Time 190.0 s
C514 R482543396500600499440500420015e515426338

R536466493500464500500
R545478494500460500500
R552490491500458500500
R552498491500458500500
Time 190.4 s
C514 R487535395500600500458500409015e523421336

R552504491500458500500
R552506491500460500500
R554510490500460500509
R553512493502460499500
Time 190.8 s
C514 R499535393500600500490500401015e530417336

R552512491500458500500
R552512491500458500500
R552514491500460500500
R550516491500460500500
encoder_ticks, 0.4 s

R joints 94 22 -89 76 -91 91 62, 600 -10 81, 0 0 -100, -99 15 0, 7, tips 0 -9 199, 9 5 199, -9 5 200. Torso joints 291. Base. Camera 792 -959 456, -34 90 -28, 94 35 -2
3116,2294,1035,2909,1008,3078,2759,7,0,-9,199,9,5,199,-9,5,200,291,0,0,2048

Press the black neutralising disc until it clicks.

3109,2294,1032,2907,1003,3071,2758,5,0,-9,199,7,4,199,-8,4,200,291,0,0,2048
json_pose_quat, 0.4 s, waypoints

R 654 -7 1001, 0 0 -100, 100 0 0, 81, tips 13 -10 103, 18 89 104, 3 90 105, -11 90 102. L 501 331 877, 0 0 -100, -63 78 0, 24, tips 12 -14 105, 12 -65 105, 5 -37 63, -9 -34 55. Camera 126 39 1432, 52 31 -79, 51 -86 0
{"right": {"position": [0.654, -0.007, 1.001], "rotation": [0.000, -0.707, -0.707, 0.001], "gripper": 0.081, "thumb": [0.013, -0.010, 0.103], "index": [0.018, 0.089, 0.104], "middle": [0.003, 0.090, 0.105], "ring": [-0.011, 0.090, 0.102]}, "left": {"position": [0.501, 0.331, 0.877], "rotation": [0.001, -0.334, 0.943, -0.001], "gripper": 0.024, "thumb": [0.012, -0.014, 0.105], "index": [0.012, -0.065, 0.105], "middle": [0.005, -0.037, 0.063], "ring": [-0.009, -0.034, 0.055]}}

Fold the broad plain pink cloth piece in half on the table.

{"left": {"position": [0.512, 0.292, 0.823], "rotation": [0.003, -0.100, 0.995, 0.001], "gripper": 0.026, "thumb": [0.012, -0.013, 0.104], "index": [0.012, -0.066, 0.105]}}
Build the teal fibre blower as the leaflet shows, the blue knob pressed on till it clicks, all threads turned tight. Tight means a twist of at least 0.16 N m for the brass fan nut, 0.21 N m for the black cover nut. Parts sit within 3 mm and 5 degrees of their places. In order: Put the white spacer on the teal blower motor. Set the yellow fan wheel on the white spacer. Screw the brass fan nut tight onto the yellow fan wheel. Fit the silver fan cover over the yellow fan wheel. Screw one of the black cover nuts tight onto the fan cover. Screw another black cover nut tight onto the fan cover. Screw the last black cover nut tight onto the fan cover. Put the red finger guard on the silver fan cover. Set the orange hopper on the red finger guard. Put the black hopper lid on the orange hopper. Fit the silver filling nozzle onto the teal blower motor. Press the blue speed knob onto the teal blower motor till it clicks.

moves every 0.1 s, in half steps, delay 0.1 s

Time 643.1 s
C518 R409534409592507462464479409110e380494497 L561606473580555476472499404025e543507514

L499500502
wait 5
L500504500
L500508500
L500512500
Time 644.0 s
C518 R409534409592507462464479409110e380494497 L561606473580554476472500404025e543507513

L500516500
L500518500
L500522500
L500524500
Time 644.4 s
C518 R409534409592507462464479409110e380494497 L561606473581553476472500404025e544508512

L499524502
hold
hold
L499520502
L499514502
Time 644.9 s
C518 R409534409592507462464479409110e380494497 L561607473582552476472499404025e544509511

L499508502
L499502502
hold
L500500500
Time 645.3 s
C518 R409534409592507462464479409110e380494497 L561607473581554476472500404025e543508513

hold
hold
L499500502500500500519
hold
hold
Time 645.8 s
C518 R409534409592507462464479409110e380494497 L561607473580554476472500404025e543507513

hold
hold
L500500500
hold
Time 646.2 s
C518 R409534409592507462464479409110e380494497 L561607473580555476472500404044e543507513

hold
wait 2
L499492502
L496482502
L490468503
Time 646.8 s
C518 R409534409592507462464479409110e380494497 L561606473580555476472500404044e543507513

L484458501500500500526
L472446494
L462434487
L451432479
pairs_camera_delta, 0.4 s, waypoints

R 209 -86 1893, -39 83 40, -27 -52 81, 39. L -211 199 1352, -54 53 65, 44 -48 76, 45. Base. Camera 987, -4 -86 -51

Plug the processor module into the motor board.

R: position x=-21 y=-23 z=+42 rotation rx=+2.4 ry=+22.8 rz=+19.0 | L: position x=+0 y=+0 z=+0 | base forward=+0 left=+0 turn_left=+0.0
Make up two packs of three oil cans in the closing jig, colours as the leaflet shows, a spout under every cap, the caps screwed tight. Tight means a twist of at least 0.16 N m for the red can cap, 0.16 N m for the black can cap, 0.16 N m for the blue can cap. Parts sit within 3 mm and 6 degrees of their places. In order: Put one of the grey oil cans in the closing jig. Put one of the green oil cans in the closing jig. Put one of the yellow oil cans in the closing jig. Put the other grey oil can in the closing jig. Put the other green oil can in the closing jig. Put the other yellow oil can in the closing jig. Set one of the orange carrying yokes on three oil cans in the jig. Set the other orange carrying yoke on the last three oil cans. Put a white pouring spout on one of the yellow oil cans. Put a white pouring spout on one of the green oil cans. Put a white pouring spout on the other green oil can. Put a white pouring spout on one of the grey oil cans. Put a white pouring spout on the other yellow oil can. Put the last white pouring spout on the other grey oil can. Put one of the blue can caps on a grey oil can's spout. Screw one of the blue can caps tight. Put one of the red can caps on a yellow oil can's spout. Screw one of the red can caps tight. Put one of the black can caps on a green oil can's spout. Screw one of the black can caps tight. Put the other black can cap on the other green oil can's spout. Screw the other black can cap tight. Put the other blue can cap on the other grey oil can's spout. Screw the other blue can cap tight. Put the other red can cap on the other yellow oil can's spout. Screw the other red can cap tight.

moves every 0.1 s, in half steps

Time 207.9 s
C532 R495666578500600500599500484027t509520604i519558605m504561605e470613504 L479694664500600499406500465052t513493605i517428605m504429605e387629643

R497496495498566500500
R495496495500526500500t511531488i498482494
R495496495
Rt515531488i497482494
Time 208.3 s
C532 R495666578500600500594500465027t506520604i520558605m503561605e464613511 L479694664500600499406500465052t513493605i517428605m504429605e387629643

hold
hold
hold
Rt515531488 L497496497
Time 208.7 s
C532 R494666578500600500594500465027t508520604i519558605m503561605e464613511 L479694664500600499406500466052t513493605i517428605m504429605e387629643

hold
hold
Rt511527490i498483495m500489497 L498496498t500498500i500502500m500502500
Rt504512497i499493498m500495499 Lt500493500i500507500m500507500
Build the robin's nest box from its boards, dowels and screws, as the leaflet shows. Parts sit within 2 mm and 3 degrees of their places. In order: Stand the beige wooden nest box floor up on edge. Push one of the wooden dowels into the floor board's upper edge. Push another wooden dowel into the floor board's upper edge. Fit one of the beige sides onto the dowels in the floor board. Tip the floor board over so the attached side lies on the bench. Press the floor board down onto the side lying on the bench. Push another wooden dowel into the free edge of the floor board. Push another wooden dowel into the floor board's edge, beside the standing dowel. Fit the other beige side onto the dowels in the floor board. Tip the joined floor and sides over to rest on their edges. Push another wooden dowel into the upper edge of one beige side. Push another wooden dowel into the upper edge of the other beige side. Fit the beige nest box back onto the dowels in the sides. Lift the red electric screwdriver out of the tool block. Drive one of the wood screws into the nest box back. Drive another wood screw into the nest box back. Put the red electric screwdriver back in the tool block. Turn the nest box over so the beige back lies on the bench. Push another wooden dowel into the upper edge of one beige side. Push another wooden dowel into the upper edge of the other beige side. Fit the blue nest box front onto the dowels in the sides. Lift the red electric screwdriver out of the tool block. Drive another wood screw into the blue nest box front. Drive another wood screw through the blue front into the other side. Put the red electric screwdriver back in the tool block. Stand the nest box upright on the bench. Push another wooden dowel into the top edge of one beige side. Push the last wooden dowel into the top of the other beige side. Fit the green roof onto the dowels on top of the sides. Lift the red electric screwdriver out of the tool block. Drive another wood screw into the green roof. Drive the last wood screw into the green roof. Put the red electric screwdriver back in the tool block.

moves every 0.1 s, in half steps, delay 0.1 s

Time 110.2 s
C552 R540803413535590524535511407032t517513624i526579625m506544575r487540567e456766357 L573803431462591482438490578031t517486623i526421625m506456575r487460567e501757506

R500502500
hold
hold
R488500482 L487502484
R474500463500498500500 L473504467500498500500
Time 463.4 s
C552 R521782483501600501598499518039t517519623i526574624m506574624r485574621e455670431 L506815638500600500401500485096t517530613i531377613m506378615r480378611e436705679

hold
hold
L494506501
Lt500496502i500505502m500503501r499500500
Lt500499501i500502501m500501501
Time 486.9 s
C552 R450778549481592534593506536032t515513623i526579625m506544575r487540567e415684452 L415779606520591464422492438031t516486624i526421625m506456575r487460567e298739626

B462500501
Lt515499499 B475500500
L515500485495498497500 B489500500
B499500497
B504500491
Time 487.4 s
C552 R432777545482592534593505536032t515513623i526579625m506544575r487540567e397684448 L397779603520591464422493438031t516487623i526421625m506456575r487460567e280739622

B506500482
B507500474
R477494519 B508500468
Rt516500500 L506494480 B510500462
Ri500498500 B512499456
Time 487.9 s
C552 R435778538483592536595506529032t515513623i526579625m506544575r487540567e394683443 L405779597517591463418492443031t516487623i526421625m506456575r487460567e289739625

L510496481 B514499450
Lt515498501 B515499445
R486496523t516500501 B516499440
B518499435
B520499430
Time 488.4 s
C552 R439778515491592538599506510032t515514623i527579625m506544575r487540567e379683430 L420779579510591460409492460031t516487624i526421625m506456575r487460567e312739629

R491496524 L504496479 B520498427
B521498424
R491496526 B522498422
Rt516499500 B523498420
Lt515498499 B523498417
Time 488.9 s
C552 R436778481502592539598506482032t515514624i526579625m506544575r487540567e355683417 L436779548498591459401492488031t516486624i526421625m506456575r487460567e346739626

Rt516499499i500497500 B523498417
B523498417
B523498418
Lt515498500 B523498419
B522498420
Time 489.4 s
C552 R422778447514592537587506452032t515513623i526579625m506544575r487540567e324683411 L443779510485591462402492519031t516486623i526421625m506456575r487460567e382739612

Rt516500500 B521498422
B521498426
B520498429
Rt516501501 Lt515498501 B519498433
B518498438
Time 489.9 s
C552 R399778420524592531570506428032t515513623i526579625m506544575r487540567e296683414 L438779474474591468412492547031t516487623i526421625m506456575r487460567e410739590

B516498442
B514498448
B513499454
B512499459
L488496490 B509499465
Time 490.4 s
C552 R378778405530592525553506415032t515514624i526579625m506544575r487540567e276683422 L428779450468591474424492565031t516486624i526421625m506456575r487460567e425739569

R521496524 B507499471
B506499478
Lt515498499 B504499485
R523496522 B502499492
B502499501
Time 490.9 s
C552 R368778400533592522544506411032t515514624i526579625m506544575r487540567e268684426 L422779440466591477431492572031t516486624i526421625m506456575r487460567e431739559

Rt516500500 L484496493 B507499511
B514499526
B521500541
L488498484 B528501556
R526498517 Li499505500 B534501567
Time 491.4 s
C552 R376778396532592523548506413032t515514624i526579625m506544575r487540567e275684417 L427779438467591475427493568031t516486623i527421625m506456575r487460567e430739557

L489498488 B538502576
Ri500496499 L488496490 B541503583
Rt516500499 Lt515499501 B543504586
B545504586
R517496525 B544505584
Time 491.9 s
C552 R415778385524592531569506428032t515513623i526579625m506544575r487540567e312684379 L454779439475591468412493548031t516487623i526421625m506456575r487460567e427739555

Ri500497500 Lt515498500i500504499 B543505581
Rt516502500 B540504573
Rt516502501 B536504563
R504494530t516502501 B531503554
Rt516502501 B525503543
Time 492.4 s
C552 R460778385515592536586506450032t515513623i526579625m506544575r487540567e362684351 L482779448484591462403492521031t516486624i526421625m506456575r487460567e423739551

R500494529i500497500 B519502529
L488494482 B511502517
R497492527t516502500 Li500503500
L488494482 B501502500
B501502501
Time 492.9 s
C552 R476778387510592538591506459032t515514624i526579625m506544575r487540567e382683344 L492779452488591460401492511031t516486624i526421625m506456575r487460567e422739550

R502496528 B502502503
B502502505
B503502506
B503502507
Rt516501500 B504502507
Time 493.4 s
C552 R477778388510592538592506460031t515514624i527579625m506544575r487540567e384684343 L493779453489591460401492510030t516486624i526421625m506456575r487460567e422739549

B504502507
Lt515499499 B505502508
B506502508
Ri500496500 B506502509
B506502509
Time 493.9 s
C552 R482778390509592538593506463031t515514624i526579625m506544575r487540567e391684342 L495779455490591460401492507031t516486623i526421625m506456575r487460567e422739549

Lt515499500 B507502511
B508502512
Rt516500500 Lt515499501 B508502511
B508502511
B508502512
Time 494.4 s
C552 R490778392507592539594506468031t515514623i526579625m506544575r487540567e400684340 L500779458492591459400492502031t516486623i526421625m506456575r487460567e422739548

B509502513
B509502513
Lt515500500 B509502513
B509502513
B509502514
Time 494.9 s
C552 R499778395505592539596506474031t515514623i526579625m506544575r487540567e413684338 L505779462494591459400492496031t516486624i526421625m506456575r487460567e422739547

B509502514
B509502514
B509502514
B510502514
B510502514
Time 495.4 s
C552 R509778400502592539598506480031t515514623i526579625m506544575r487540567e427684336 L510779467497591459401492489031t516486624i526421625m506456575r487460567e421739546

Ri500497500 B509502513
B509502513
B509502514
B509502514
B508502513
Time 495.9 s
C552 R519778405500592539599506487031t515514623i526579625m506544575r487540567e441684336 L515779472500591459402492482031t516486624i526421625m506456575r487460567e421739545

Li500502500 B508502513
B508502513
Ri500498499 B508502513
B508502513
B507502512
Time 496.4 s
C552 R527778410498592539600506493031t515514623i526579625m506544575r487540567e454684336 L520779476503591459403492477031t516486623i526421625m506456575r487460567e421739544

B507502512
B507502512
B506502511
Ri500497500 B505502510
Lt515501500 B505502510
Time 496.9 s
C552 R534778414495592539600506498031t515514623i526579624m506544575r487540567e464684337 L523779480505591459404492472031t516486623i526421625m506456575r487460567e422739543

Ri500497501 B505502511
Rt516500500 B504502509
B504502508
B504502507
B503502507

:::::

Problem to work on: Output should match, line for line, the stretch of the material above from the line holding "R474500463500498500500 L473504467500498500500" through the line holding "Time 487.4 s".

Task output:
R474500463500498500500 L473504467500498500500
Time 463.4 s
C552 R521782483501600501598499518039t517519623i526574624m506574624r485574621e455670431 L506815638500600500401500485096t517530613i531377613m506378615r480378611e436705679

hold
hold
L494506501
Lt500496502i500505502m500503501r499500500
Lt500499501i500502501m500501501
Time 486.9 s
C552 R450778549481592534593506536032t515513623i526579625m506544575r487540567e415684452 L415779606520591464422492438031t516486624i526421625m506456575r487460567e298739626

B462500501
Lt515499499 B475500500
L515500485495498497500 B489500500
B499500497
B504500491
Time 487.4 s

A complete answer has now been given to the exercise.